Biden Hosts Iraqi Leader After Iran’s Attack on Israel Throws Mideast Into Greater Uncertainty

President Joe Biden, right, meets with Iraq’s Prime Minister Shia al-Sudani in the Oval Office of the White House, Monday, April 15, 2024, in Washington. (AP Photo/Alex Brandon)

WASHINGTON (AP) — President Joe Biden on Monday hosted Iraq’s leader at the White House as his administration worked to prevent an escalation in Mideast hostilities following Iran’s weekend aerial assault on Israel.

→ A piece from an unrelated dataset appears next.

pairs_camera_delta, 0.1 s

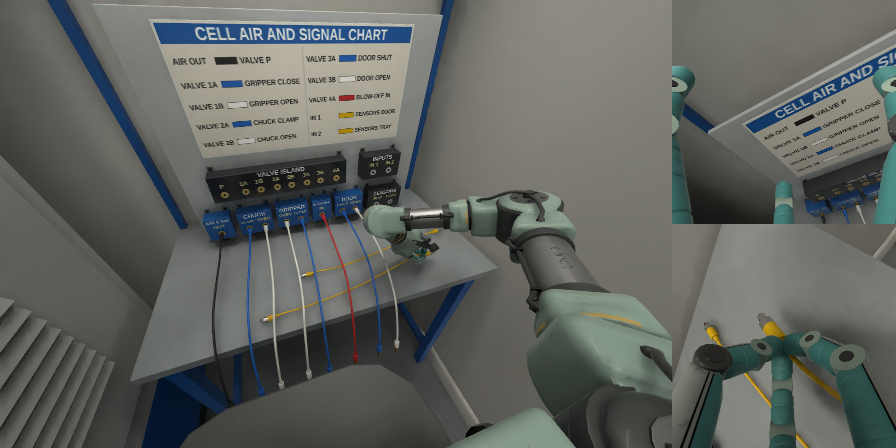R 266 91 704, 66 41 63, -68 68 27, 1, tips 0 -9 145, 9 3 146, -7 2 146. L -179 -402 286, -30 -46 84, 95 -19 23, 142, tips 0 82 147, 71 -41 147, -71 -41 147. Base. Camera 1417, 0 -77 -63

Iraqi Prime Minister Mohammed Shia al-Sudani was visiting for talks intended to focus primarily on U.S.-Iraq relations, which had been scheduled well before the Iranian strikes. But Saturday’s drone and missile launches, including some that overflew Iraqi airspace and others that were launched from Iraq by Iran-backed groups, have underscored the delicate relationship between Washington and Baghdad.

The sharp increase in regional tensions over Israel’s war in Gaza and the weekend developments have raised further questions about the viability of the two-decade American military presence in Iraq. However, a U.S. Patriot battery in Irbil, Iraq, did shoot down at least one Iranian ballistic missile, according to American officials, one of dozens of missiles and drones destroyed by U.S. forces alongside Israeli efforts to defeat the attack.

Speaking at the start of the meeting in the Oval Office, Biden reinforced that the U.S. remains “committed to Israel’s security.

“Our partnership is pivotal for our nations, the Middle East and the world,” Biden told al-Sudani, as the Iraqi leader noted the discussion comes at a “sensitive time.”

Israel’s government has pledged to respond to Iran’s largely foiled attack, but U.S. National Security Council spokesman John Kirby declined to say whether the U.S. had been or expects to be briefed on Israeli plans. “We will let the Israelis speak to that,” he told reporters Monday. The U.S. has already ruled out being party to a direct strike on Iran.

“We are not involved in their decision-making process about a potential response,” Kirby added.

In an effort to restrain the Israeli reaction, the U.S. was publicly lauding Israel’s strength in fending off the Iranian attack, suggesting that the defense itself helped assert its military supremacy in the region.

“Israel today is in a far stronger strategic position than it was only a few days ago,” Kirby told reporters, echoing comments made by Biden to Israeli Prime Minister Binyamin Netanyahu late Saturday.

“Iran’s vaunted missile program, something it has used to threaten Israel and the region, proved to be far less effective,” Kirby said. “Israel’s defenses, on the other hand, proved even better than many had thought, and Israel’s defense was strengthened by a coalition of countries led by the United States and working together.”

Meeting with Iraqi Deputy Prime Minister Muhammad Ali Tamim before Biden’s session with al-Sudani, Secretary of State Antony Blinken said the U.S. was urging all parties to avoid escalation.

“In the 36 hours since, we have been coordinating a diplomatic response to seek to prevent escalation,” he said. “Strength and wisdom need to be different sides of the same coin.”

Tamim said the Iraqi government was equally concerned.

“The Middle East today is living in exceptional circumstances that have repercussions on our nations, and we hope escalations and tensions in the area will end,” he said.

Complicating matters, Iranian proxies have initiated attacks against U.S. interests throughout the region from inside Iraq. Those ongoing strikes have made U.S.-Iraq discussions about regional stability and future U.S. troop deployments all the more critical.

Monday’s talks were also focusing on economic, trade and energy issues that have become a major priority for Iraq’s government. Biden praised al-Sudani for strengthening Iraq’s economy.